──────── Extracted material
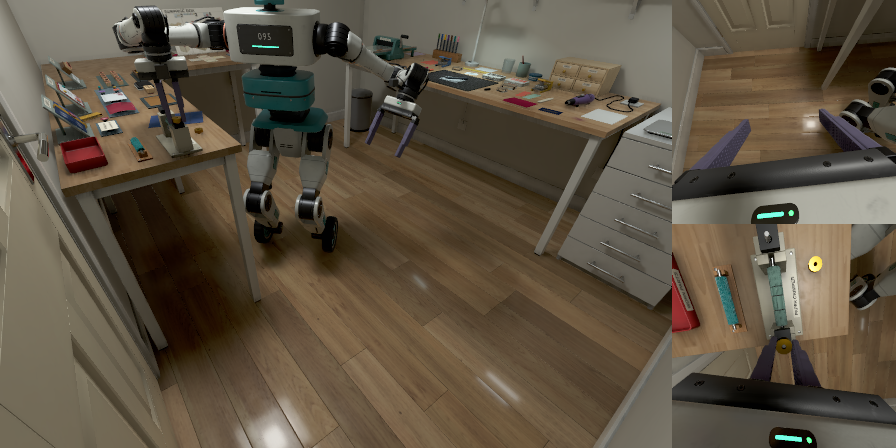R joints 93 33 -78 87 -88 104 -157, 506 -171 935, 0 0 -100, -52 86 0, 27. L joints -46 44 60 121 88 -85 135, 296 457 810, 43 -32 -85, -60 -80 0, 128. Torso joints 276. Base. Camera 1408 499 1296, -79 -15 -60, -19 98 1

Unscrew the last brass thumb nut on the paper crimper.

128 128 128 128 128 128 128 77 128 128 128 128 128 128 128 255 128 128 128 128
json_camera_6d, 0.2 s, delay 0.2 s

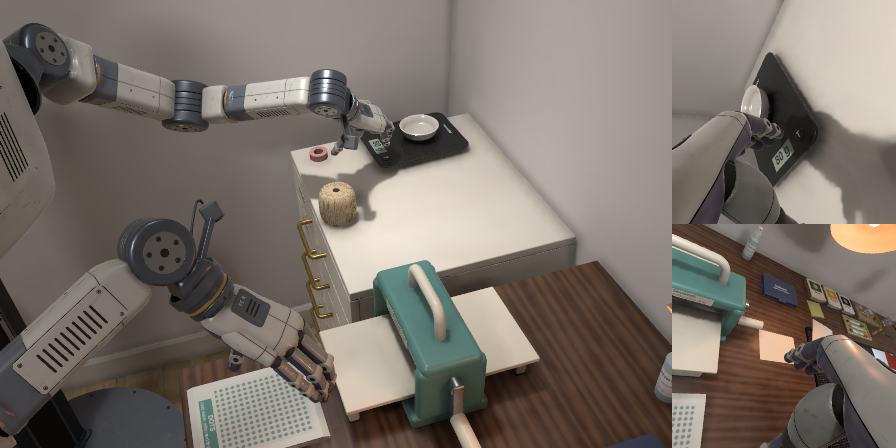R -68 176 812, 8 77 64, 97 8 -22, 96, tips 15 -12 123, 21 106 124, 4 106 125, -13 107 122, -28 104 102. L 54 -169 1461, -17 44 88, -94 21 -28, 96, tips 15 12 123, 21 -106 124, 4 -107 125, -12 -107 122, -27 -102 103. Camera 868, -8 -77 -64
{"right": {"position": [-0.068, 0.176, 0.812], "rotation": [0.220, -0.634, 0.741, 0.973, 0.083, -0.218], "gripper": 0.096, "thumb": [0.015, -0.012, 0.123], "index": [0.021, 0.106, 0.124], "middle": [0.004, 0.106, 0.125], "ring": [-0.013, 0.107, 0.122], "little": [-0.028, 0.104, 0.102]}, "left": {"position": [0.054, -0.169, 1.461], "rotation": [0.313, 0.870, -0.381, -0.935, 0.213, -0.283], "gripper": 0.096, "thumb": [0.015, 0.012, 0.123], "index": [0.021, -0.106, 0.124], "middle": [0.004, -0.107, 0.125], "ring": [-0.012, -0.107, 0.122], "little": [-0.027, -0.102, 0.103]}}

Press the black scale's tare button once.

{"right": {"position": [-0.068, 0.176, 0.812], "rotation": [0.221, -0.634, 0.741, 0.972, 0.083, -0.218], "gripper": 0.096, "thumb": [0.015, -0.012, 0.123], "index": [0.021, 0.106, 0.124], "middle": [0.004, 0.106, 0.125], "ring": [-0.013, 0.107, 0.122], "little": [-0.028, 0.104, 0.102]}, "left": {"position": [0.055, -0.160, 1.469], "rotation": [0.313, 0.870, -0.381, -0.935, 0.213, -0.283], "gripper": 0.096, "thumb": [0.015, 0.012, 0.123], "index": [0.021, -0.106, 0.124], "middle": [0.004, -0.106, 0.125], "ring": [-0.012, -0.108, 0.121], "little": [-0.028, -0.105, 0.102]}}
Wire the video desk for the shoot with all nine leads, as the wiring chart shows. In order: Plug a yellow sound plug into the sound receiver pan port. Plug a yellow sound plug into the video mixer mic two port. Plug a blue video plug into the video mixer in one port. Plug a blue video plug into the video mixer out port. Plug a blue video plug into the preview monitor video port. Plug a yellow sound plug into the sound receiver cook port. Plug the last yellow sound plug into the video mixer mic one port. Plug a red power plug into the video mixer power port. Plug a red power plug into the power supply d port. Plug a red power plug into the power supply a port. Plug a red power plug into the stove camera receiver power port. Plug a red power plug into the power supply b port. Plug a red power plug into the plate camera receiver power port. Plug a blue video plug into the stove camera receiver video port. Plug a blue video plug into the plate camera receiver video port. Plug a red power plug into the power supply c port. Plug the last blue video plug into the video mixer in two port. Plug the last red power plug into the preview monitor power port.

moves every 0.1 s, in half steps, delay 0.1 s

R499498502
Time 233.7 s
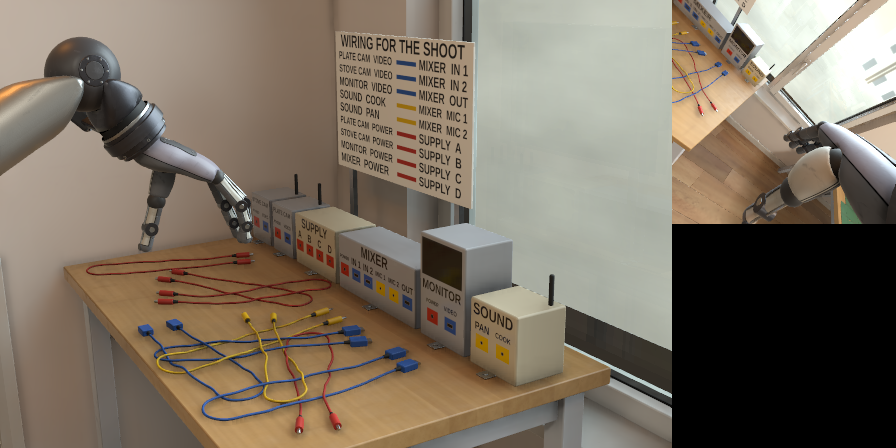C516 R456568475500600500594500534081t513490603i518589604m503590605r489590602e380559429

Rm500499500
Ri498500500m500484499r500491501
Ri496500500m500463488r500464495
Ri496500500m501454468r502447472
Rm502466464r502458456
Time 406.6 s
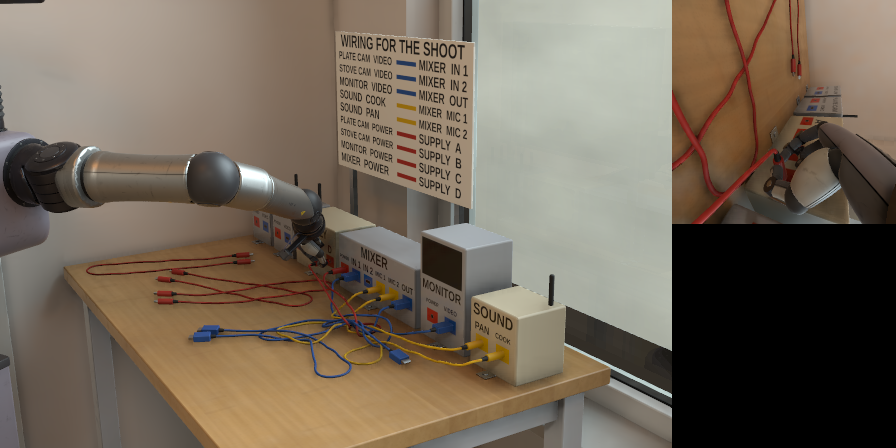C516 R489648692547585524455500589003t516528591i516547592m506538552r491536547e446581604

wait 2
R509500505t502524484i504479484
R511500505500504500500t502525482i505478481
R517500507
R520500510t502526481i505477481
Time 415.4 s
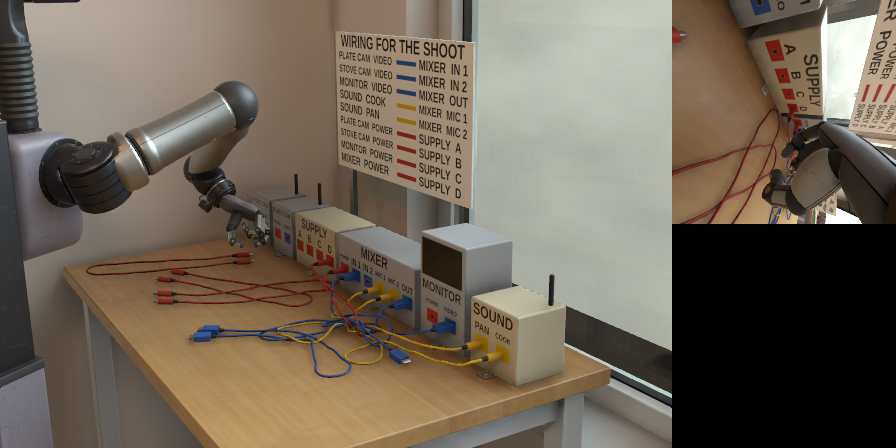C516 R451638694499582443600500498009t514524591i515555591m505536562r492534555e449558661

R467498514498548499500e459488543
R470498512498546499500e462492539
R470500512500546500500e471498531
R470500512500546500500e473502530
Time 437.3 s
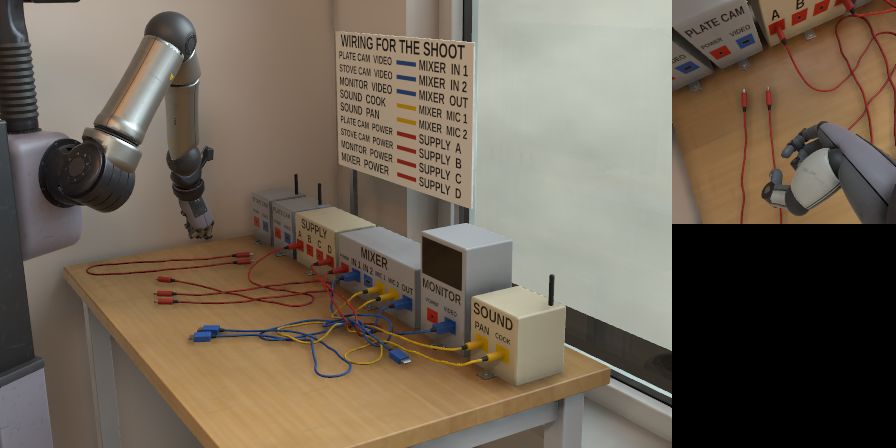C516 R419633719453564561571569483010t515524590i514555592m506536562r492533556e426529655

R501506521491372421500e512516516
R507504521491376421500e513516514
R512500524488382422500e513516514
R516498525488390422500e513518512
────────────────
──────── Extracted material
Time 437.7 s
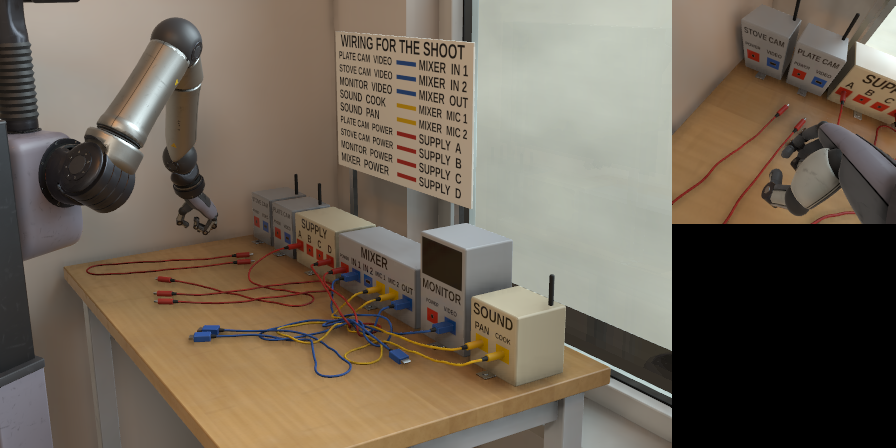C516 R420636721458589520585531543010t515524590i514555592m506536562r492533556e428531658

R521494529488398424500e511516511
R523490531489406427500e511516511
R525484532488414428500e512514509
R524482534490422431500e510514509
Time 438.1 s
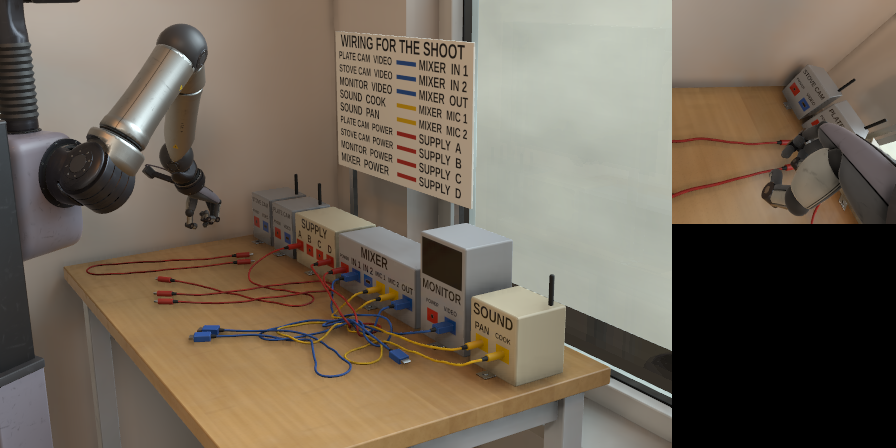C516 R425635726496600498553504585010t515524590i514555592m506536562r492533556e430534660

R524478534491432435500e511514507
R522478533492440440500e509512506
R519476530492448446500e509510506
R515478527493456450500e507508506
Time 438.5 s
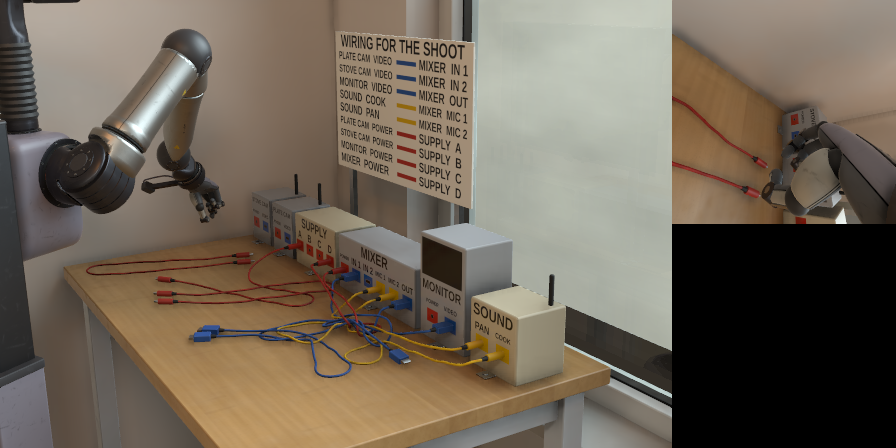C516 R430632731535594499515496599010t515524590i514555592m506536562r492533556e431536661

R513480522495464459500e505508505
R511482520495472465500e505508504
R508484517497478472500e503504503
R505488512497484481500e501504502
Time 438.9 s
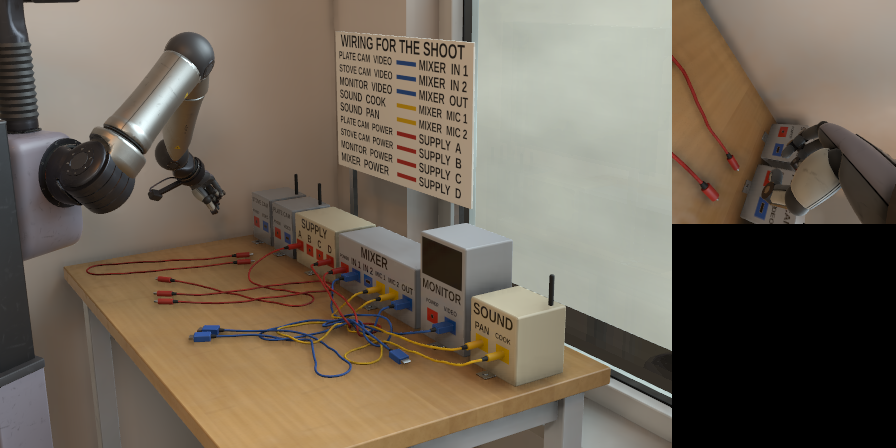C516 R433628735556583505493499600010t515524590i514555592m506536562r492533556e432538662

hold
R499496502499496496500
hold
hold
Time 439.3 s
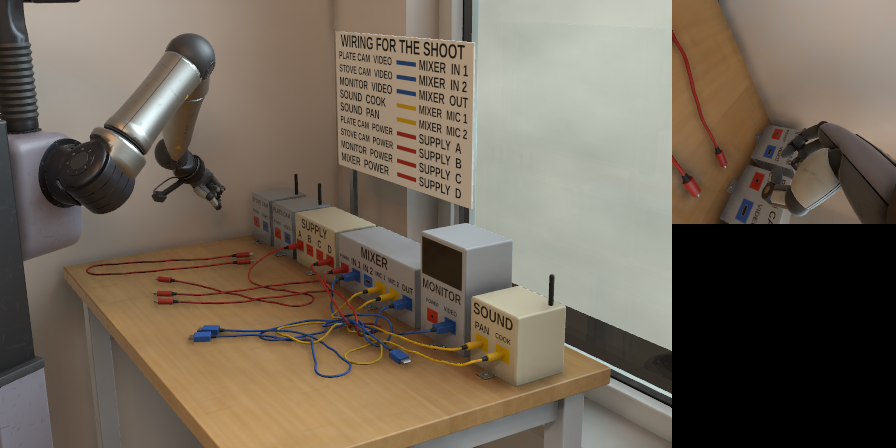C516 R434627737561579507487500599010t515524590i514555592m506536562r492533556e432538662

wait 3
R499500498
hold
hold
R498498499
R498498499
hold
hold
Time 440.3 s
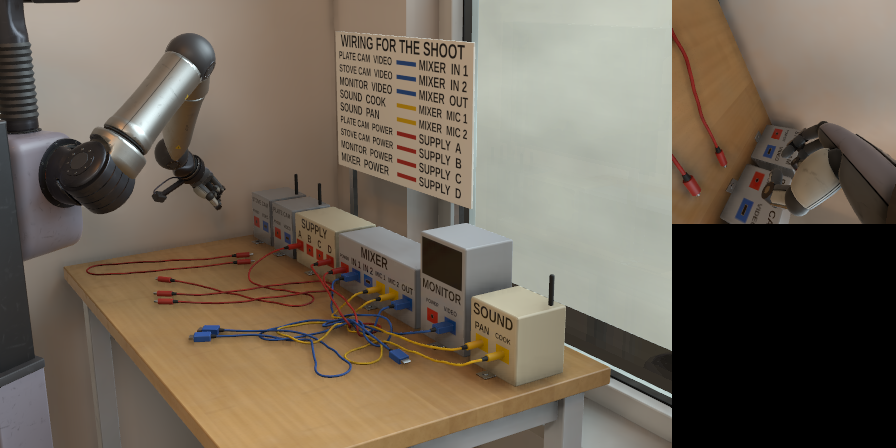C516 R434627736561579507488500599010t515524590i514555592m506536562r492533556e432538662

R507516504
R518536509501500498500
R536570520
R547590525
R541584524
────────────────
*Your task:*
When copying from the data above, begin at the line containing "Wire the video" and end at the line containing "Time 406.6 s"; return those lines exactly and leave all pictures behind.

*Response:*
Wire the video desk for the shoot with all nine leads, as the wiring chart shows. In order: Plug a yellow sound plug into the sound receiver pan port. Plug a yellow sound plug into the video mixer mic two port. Plug a blue video plug into the video mixer in one port. Plug a blue video plug into the video mixer out port. Plug a blue video plug into the preview monitor video port. Plug a yellow sound plug into the sound receiver cook port. Plug the last yellow sound plug into the video mixer mic one port. Plug a red power plug into the video mixer power port. Plug a red power plug into the power supply d port. Plug a red power plug into the power supply a port. Plug a red power plug into the stove camera receiver power port. Plug a red power plug into the power supply b port. Plug a red power plug into the plate camera receiver power port. Plug a blue video plug into the stove camera receiver video port. Plug a blue video plug into the plate camera receiver video port. Plug a red power plug into the power supply c port. Plug the last blue video plug into the video mixer in two port. Plug the last red power plug into the preview monitor power port.

moves every 0.1 s, in half steps, delay 0.1 s

R499498502
Time 233.7 s
C516 R456568475500600500594500534081t513490603i518589604m503590605r489590602e380559429

Rm500499500
Ri498500500m500484499r500491501
Ri496500500m500463488r500464495
Ri496500500m501454468r502447472
Rm502466464r502458456
Time 406.6 s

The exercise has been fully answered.